When you buy Windows Vista, you’ll be purchasing a product that is, to borrow a phrase from the anti-DRM guys, defective by design.

Microsoft announced enhanced anti-piracy measures for Windows Vista today. If Vista detects a pirated computer, it will lock down your system to a reduced functionality mode after a certain amount of time. And lock-down means the following: critical applications like Microsoft Office will refuse to start, and you’ll be limited to browsing the Web for one hour a day. This despite the fact that their current WGA program has been known to produce a high rate of false positives (detecting your software as pirated even when it’s not). And once your computer is locked down, your choices are either to go online and purchase a valid key; or, if you’re running genuine software, prove it to Microsoft support who will then hopefully activate it for you.

For the first time, your computer, all your data on it, and the computer’s very operation are at the mercy of Microsoft.
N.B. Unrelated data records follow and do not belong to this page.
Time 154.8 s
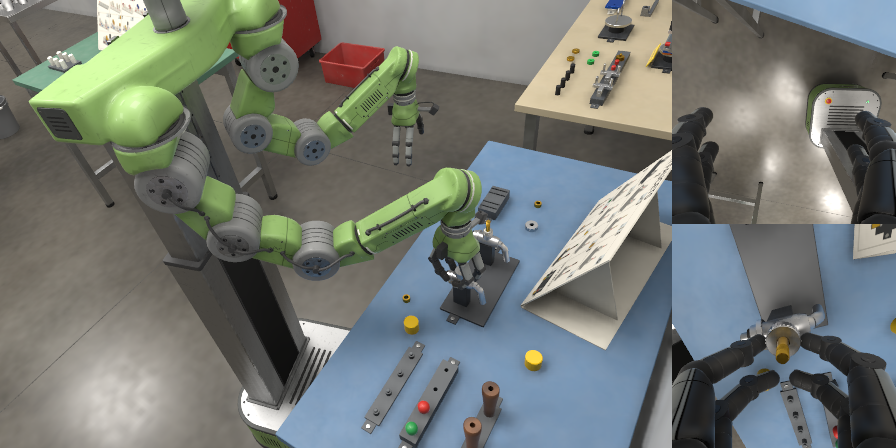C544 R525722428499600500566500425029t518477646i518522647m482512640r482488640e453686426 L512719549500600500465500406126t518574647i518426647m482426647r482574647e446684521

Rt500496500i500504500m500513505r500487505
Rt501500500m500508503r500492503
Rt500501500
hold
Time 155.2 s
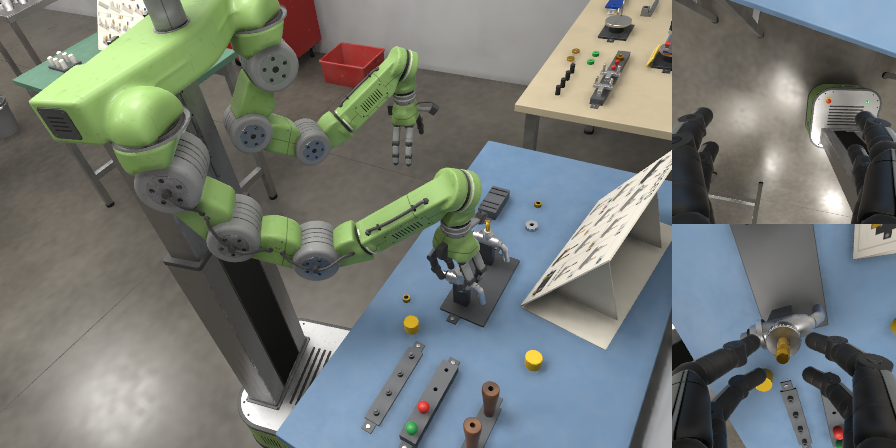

If Microsoft feels that your OS is pirated, you will not be able to edit or view that presentation you were working on – even though that is unequivocally your own work. Whether you have an urgent assignment to submit tomorrow or you’re trying to save a patient’s life now – Vista will not care. And since the company has indicated an intent to deliberately break your system, you depend only on their good will to not interfere more drastically with it.

The dictionary should have a new definition of irony.

In our society, if you’re accused of killing another human being, you’re innocent until proven guilty. If you’re accused of having illegitimate software, you’re guilty until proven innocent.

…I can only show you the door. You’re the one who has to walk through it.